The Nurse Practitioner curriculum at the University of South Carolina College of Nursing prepares advanced practice nurses to deliver quality health care to individuals across the life span. Focus areas include Women's Health, Adult, Family, Mental Health, Acute Care, and Pediatrics.

Expertise acquired through education and clinical practice allows nurse practitioners to perform physical assessments, diagnose and manage acute and chronic illnesses, provide health promotion interventions, and make referrals to appropriate community resources.

 

General Information

The number of hours each student spends per week with his or her preceptor will vary with each clinical course. Mutually acceptable times should be determined by the student and the preceptor.

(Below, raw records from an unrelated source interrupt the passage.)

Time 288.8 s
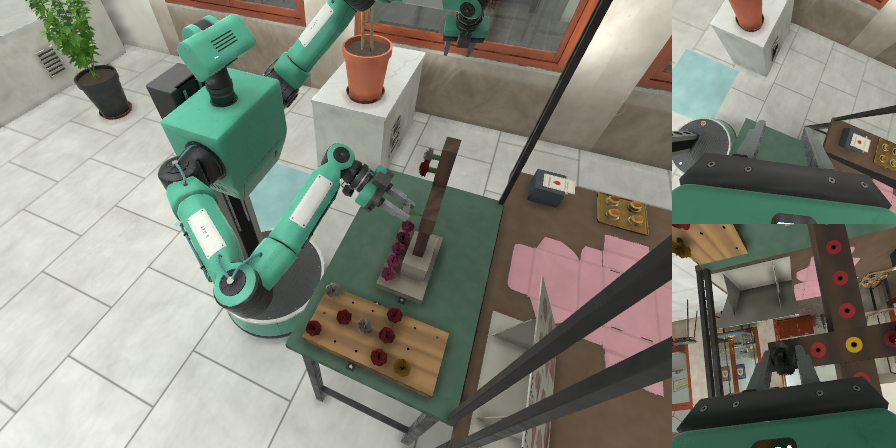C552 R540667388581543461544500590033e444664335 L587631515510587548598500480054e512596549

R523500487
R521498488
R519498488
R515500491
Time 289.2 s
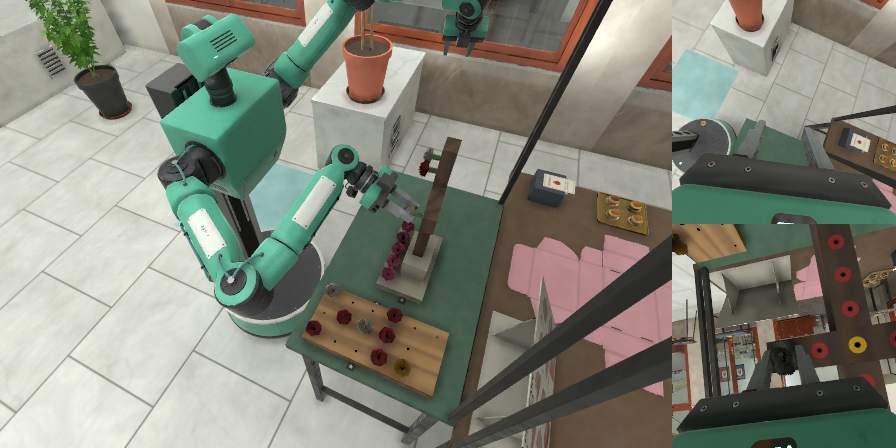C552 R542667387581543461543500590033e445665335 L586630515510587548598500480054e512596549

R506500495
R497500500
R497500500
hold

The student is expected to share the course syllabus with you. The course syllabus provides a description of the course as well as specific learning objectives, didactic topics, and other course requirements.

 

Required Clinical Hours
Course
N704 6.5 hours per week  

 92 clinical hours/ fall and spring semesters

N705, N706, N743, N776 8 hours per week   112 clinical hours/ fall and spring semesters
N793 16 hours per week  

240 clinical hours/ fall and spring semesters

Preceptor's Role
 
  • Selects patients and provides learning experiences appropriate to clinical objectives.
  • Observes student directly and provides constructive feedback.
  • Is available for consultation and review of patient history, physical exam and laboratory findings, diagnoses, and plan of treatment.
  • Provides frequent feedback concerning student's clinical progress, discussing both strengths and weaknesses.
  • Plans with student for additional experiences.
  • Validates student's progress through written evaluations.
  • Shares evaluations with student and USC faculty.
 
Student's Role
 
  • Obtain comprehensive health histories.
  • Conduct physical examinations.
  • Present findings clearly and concisely.
  • Order and interpret screening and diagnostic laboratory tests.
  • Identify, evaluate, and manage common acute conditions and stable chronic conditions.
  • Co-manage patients with complex health problems.
  • Determine health knowledge and practice to identify risk factors.
  • Evaluate emotional and social well-being.
  • Identify primary health care needs within the context of the sociocultural environment.
  • Develop health education and health promotion interventions.
  • Recognize the influences of cultural diversity in health care.
  • Collaborate with other health care professionals and make appropriate referrals.
  • Document findings in an organized, thorough manner.
  • Evaluate precepted experience.

 

Section II
Preparing for the Student

 

For the preceptor, planning is essential to a successful program. The provider needs to assess his/her interest and ability to take the time to teach and serve as a role model for the student. Weighing other clinical circumstances, such as patient load, space limitations, and time commitments to other students, institutions or staff goes far toward insuring a mutually beneficial experience by minimizing disruptions to the clinic routine and facilitating completion of student projects. Involving the staff in planning for the student's preceptorship has proved a good way to integrate the student into staff schedules and ongoing program activities.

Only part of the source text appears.